The seven-century-old history of Mediaeval Bulgaria (7th – 14th centuries) had fundamental significance for the course of our national history in Modern and Contemporary Times. During this long period the Bulgarian state system was established and the Bulgarian nation was formed with its characteristic features of identity expressed in the specific language, culture, mentality and morale. A number of other processes also developed successfully due to which Bulgaria and the Bulgarians permanently entered the history of Europe and preserved themselves through the ages.
In the period of the Bulgarian Khanate – Empire (7th – 11th centuries) of biggest importance were: the centralization of state organization in the fist half of the 9th century; the conversion to Christianity in 865 and the subsequent Christianization of the society and the state in the second half of the 9th century; the establishment of the Bulgarian Church in 870 and its consolidation as a state institution with the active support by Prince Boris I- Michael (852-889 † 907); the Slavicizing of liturgy and literature which started with the reformist activities of Cyril and Methodius’ disciples having arrived to Bulgaria in 886; the rising and strengthening of the Bulgarian black clergy as an extremely important factor in the life of church, state and society.
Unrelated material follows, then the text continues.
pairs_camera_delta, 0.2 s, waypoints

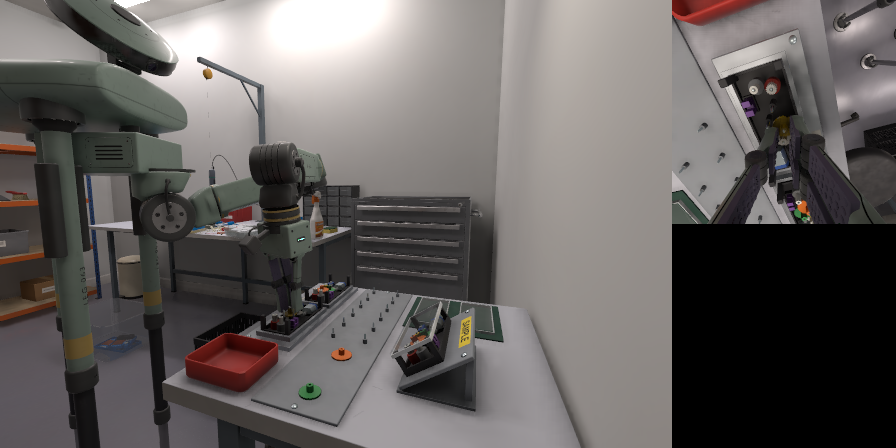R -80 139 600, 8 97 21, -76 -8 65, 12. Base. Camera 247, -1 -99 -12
These processes stimulated the development of the Old Bulgarian culture conceived as a way of living and a view of life of all strata of population. “The Golden Age” of the Old Bulgarian literature turned Bulgaria into a new center of the European Christian culture and civilization. The capital towns of Pliska, Veliki Perslav and Ohrid became leading cultural centers which generated ideas and created models of decisive importance for the historical continuity in the development of the Bulgarians and their state.
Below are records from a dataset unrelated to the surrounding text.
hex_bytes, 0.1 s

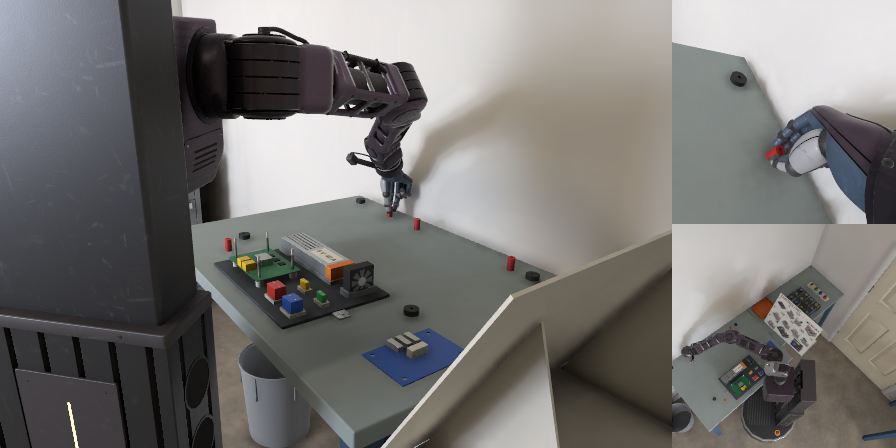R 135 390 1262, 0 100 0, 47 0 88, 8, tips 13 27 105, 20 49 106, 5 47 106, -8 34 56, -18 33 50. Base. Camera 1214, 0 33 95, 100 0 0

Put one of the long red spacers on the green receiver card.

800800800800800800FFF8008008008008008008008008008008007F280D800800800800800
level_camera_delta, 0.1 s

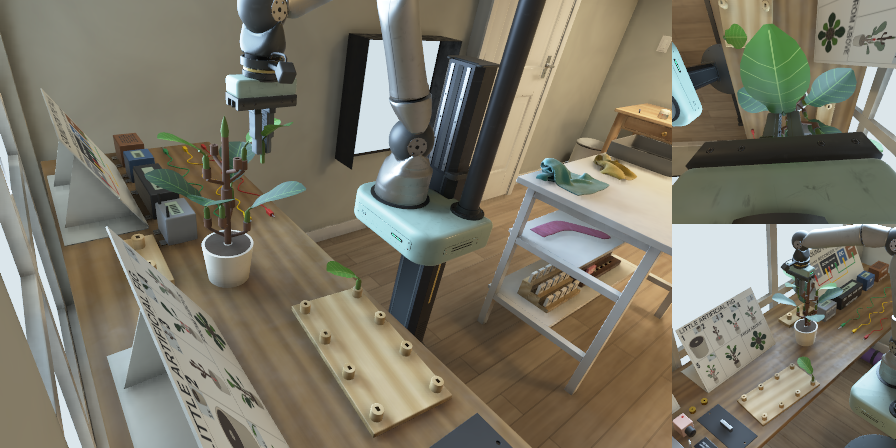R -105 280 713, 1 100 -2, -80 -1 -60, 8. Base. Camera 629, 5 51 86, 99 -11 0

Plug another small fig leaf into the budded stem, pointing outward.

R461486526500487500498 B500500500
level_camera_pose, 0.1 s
The consolidation of national consciousness, the building of a stable state and cultural tradition during the Early Mediaeval Ages were of definite significance for the Bulgarians’ resistance to trials and hardship under Byzantine Rule (11th – 12th centuries). The Archbishopric of Ohrid became the spiritual center of the Bulgarian people and the monasteries and towns in the southwest Bulgarian lands developed as main centers of Bulgarian cultural life: the Rila Monastery, the Lesnovo Monastery, the Osogovo Monastery as well as the Zograf Monastery of St George on Mount Athos.
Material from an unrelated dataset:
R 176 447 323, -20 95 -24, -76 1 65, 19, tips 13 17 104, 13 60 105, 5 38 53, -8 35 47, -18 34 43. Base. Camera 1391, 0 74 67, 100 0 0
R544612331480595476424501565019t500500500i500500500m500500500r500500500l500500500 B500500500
In the 13th – 14th centuries Mediaeval Bulgaria and its capital Tǎrnovo turned into one of the strongholds of the East Orthodoxy. The historical merit for that belonged to the tsars of the Asen dynasty who protected the Bulgarian Church and developed their capital town into one of the most important East Orthodox centers along with Constantinople, Thessaloniki, Mount Athos, Jerusalem, Nicaea and Trebizond. The destruction of Byzantium by the knights of the Fourth Crusade in 1204 and the restoration of the Bulgarian Patriarchate (1235) decisively contributed to this. The Ascension of Christ Patriarchal Cathedral on Tsarevets became “Mother of all Bulgarian churches” and Tǎrnovo turned into a center of black clergy from the Balkan peninsula. The rich cultural and historical heritage which the Bulgarian Mediaeval Ages has left us is a constant source of Bulgarian historical memory and national identity.